###Logisitic regression in R and evaluating the fit.

The **glm** function follows the same formula style as **lm** with just a few added arguments to indicate that one has 0,1 data and a logistic transformation.

For the spam data and using **capLong** the call is

`fit <- glm(spam~capLong, data=dat,family=binomial)`

Similar to **lm** one can use the **summary** function to get information about the fit and **predict** to make predictions. There is also a concept
of a residual but it is not as easy to use as the ones from **lm**.
Note that the predicted values can have two forms: they can be the probabilities implied by the
logisitic function and the linear model (**response** option in type) or just the linear part predicted by the covariates without (**link** option).

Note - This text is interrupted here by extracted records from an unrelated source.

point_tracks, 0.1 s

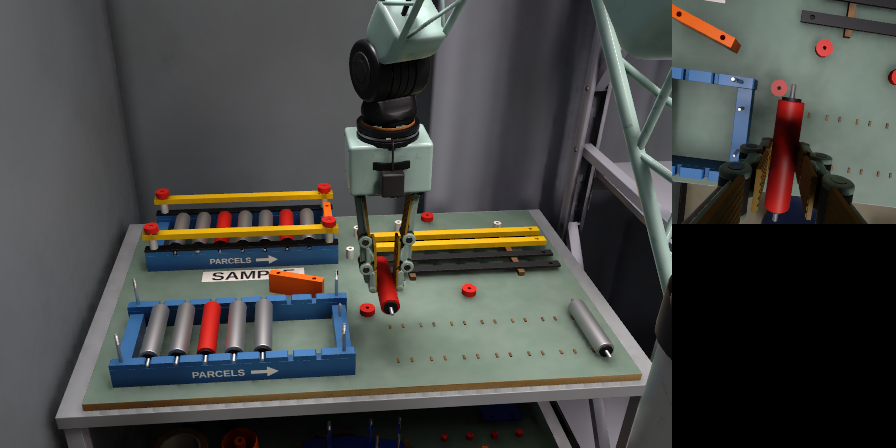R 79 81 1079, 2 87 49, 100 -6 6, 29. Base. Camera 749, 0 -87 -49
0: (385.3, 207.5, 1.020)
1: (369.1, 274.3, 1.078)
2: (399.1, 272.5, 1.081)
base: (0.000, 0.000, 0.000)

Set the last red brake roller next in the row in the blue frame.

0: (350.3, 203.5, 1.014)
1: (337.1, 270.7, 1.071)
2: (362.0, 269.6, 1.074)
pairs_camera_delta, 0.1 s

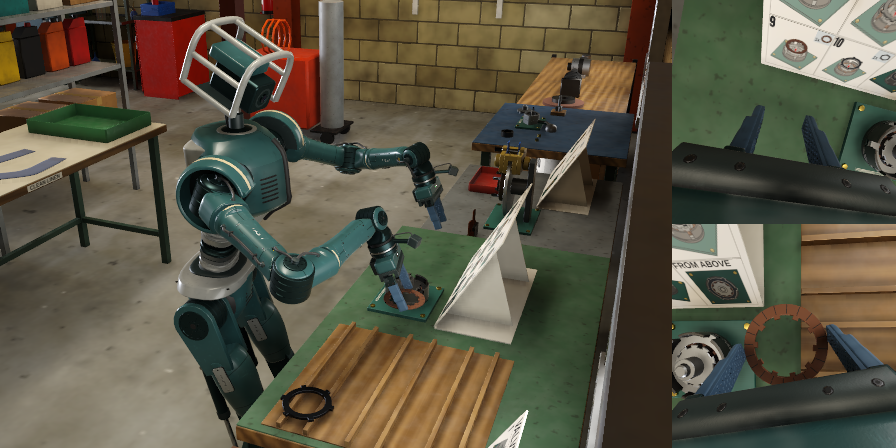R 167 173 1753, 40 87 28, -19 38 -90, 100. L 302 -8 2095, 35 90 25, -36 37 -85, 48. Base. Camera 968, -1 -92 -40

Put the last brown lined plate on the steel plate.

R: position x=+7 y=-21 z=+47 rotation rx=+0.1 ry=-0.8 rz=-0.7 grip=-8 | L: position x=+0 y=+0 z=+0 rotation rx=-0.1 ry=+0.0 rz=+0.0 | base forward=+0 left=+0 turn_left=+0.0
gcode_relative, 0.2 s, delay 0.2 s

In some applications such those from medicine or public health the estimated probabilities are important. E.g. what is the probability of a drug being effective. However, for the spam case and in for classication problems the probability is an intermediate step to build the classifer:

1) Choose a threshhold *B*

2) If the predicted probability is greater than *B* then classify as a "1"
(spam email in the spam example). If predicted probability is less than *B* classify as a "0" or good email.

Note that we have the choice of *B* being any value in the range from
0 to 1.

It is standard to fit the glm to part of your data set and then test out the classifier on the remaining part. This help to avoid overfitting and biasing the results by using the data twice.

It is helpful to see how this would be done in R. For the spam data set train is a logical to separate the full dataset into training and testing. Also it may be better to use log10 capLong instead of its raw values.

```
fitGLM <- glm(spam~I(log10(capLong)), data=dat,family=binomial, subset=train)
fit.test<- predict( fitGLM, newdata=dat[ !train,], type="response")
data.test<- (dat[!train,])$spam
#use .5 as the B value
class.test<- ifelse( fit.test < .5, 0,1)
confusionTable<- table( class.test, data.test)
```

The *confusion* table shows how well we are doing both in terms of classifying correctly and the misclassifications.
```
confusionTable
data.test
class.test 0 1
0 119 42
1 14 71
```

We focus on two features that can be extracted from this table

True positive rate (TPR) The fraction of spam emails that are classified correctly. ( 71 / ( 42 + 71) = 62.8% ).

False positive rate (FPR) The fraction of good emails that are classified as spam ( 14/ ( 119 + 14) = 10.5% )

The function *ROC.point* is some handy code that computes these two frequencies for a set of B values. It can also be used to draw a ROC curve.